Note. k = number of hypothesis tests; N = sample size; CG = control group; EG = experimental group.

Of all studies, 70% used a within- and 30% a between-participants design for telling lies and truths. The average number of words did not differ between true (M = 118.11, SD = 164.02, Mdn = 69.30, k = 18) and deceptive statements (M = 114.59, SD = 162.68, Mdn = 56.30, k = 18, g_u = 0.02). Participants were asked to judge M = 20.37 stories per study, via an audiovisual medium (82.1%), via transcript (14.3%), or via a combination of both (3.6%). All variables coded are listed in Appendix B (Tables B1, B2 and B3).

Meta-Analytic Syntheses of Effect Sizes

This section deals with the overall effect of any type of training on detection accuracy, lie accuracy, and truth accuracy. Thus, multiple training groups were averaged resulting in one effect size per study as the unit of analysis. All groups involving bogus feedback were excluded from the analysis, because they did not have the aim to improve detection accuracy.
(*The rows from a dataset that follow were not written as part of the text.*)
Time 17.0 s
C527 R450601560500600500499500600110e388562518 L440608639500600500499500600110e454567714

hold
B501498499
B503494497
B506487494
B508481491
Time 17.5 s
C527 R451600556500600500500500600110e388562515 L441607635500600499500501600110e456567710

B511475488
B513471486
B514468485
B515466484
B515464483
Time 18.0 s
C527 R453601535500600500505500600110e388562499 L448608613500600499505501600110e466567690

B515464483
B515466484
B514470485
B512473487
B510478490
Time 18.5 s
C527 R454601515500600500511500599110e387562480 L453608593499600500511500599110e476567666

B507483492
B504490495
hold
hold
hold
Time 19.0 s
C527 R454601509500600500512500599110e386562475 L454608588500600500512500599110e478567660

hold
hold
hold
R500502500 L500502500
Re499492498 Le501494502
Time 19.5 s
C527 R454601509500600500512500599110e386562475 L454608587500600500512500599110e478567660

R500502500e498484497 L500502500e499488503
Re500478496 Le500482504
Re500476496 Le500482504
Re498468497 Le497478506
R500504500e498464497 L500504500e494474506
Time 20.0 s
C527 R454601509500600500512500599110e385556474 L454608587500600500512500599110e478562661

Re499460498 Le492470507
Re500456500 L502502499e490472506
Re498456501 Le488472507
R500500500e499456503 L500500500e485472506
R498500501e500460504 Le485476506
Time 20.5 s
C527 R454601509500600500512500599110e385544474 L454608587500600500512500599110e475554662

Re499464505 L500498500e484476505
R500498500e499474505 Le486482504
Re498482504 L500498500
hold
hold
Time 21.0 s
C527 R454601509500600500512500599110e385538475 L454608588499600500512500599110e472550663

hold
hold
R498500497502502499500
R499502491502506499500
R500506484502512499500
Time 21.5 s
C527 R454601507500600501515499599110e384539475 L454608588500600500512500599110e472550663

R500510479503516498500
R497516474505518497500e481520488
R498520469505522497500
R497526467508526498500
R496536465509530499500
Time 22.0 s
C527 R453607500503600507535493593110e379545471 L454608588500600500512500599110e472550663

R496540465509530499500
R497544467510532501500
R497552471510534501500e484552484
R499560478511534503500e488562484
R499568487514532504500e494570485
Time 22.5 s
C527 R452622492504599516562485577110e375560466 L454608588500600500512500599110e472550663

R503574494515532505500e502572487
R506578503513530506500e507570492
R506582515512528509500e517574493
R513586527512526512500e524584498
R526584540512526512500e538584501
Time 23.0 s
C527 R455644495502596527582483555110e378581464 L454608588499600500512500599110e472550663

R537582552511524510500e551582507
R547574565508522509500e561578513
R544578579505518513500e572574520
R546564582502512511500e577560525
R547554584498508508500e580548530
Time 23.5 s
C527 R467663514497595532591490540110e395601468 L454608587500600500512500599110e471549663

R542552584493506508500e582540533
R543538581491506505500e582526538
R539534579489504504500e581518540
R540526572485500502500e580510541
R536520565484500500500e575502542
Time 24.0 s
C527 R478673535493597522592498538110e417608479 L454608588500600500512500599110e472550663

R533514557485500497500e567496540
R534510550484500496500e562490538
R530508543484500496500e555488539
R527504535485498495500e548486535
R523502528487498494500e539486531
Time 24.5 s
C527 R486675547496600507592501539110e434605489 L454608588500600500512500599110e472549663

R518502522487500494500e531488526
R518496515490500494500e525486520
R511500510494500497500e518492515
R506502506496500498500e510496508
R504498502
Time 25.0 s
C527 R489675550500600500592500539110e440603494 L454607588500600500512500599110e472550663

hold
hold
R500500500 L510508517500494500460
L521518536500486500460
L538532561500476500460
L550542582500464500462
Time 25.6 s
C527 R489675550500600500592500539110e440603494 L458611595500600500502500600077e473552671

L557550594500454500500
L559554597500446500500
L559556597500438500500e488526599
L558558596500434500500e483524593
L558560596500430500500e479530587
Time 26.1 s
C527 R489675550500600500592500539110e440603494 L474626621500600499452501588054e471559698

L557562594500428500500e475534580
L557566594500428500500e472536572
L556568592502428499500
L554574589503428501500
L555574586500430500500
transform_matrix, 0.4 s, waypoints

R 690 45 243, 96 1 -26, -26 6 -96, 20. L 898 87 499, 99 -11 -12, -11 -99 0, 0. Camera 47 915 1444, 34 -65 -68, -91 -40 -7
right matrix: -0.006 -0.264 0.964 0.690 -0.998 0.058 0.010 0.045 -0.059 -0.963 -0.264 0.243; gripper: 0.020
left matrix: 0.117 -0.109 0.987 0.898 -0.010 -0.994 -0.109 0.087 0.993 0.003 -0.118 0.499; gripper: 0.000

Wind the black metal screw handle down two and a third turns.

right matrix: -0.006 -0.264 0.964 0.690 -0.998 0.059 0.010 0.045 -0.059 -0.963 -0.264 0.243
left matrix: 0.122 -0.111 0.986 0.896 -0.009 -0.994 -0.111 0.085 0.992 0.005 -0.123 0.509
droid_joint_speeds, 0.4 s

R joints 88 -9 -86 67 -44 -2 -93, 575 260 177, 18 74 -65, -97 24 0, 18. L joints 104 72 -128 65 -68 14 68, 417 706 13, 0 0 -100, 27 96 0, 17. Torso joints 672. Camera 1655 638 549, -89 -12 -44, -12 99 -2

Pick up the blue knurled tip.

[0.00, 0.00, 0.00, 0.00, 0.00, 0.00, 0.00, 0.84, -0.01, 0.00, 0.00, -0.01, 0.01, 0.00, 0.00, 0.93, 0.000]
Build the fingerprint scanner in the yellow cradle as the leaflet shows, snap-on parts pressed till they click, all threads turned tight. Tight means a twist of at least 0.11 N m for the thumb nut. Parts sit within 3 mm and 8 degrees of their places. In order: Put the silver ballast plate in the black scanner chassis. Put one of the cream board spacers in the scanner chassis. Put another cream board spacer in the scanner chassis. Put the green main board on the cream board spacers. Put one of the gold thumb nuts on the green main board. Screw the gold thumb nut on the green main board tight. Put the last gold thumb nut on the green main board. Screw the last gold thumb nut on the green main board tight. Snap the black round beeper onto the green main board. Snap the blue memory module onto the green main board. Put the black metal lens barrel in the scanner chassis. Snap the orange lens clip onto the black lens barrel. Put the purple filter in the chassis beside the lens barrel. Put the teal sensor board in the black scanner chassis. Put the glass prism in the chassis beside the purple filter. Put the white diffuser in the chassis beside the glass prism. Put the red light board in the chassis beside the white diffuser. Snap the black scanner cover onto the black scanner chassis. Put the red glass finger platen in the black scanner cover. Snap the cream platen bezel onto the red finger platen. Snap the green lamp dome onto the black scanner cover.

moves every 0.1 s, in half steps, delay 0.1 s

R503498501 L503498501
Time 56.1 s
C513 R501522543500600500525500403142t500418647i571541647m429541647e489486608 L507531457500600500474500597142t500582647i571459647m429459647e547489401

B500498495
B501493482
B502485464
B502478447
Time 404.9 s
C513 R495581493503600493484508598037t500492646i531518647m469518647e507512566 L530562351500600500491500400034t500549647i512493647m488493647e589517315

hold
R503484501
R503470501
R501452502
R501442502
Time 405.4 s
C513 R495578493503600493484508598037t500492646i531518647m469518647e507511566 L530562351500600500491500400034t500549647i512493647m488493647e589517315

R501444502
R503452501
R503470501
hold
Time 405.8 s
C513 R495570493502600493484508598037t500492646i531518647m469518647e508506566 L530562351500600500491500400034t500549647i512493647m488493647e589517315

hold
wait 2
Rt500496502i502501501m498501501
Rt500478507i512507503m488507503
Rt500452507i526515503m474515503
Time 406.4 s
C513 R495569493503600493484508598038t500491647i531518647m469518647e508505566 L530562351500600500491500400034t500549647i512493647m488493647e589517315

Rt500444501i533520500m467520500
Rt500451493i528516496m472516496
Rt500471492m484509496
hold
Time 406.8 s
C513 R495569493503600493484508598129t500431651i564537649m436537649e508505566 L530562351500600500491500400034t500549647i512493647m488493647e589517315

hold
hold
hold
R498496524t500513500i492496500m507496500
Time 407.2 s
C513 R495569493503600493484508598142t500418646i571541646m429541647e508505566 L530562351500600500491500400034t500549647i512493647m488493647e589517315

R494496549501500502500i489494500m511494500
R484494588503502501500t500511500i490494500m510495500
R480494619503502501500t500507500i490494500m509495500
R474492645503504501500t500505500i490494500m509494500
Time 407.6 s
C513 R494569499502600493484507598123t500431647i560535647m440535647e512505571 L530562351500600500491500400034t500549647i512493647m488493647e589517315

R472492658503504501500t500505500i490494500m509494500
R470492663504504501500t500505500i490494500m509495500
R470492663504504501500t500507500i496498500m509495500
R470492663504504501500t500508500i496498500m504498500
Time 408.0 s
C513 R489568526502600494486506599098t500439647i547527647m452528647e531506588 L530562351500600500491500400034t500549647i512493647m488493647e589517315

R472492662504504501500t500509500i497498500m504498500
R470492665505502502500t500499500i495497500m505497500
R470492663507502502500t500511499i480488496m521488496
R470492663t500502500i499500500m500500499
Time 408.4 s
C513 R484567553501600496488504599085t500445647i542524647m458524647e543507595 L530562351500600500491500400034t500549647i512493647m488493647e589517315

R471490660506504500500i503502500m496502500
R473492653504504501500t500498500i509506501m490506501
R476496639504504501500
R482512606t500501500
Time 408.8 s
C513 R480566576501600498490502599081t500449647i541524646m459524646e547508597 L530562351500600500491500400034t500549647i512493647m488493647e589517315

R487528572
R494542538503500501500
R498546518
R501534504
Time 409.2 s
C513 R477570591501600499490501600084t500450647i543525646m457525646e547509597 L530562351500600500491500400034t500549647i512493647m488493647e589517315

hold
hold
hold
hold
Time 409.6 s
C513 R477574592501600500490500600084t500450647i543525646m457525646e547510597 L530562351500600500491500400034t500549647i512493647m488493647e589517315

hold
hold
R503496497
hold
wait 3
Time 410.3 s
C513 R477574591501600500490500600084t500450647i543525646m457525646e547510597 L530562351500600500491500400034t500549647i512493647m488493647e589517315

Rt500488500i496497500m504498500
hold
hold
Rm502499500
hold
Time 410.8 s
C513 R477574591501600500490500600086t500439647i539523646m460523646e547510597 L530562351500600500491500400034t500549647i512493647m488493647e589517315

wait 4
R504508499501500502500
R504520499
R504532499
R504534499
Following Cohen’s (1988) recommendation, g_u = 0.20 is considered a small, g_u = 0.50 a medium, and g_u = 0.80 a large effect size.

Overall detection accuracy

A total of 30 hypothesis tests involving n = 3,614 participants resulted in a small to medium training effect of g_u = 0.331 [0.262, 0.400]. The results were highly heterogeneous, Q(29) = 141.44, p < .001, I² = 79.50, with g_us ranging from g_u = −0.672 to g_u = 1.424. Of these 30 effect sizes, 2 had a significant negative, 8 a nonsignificant negative, 17 a significant positive, and 3 a nonsignificant positive effect. Figure 1 reflects this heterogeneity, also indicating graphically that some studies on either side of the distribution may be considered outliers.

Figure 1.

Effect size distribution of mean effect sizes (and 95% CIs) for overall detection accuracy.

Lie accuracy

Only 11 out of 30 studies reported detection accuracy separately for lies and true accounts. These 11 hypothesis tests involving n = 1,274 judges revealed a significant training effect of g_u = 0.422 [0.299, 0.544] for lie accuracy (Figure 2). The distribution was heterogeneous, Q(10) = 22.26, p = .014, I² = 55.32. The outlier analysis identified the study by Levine, Feeley, McCornack, Hughes, and Harms (2005, Exp. 4), as an outlier. After removing that study, Q(9) = 13.49, p = .142 shrank to a nonsignificant value, and I² = 33.27 also indicated that most of the variation was due to sampling error. The weighted average effect size slightly decreased to g_u = 0.362 [0.233, 0.491], still a small to medium training effect.

Figure 2.

Effect size distribution of mean effect sizes (and 95% CIs) for lie accuracy.

Truth accuracy

Three out of 11 studies (n = 1,274) showed significant negative, while 6 studies showed significant positive effects for truth accuracy; the remaining 2 were not significantly different from 0 (Figure 3). The analysis resulted in a nonsignificant weighted average effect size of g_u = 0.060 [−0.063, 0.184], p = .337, with a highly heterogeneous effect size distribution, Q(10) = 97.95, p < .001, I² = 89.79. Although some of the studies on either side of the distribution could formally be considered as outliers, none of them was excluded.

Figure 3.

Effect size distribution of mean effect sizes (and 95% CIs) for truth accuracy.

Moderator Analyses

This section deals with the analyses of previously selected independent variables to moderate the relationship between training and detection accuracy. The pairwise associations between all independent variables, which follow an ordinal relationship, are displayed in Table 3.

Table 3.

Correlation Matrix (Phi or Cramer’s V) of Moderator Variables.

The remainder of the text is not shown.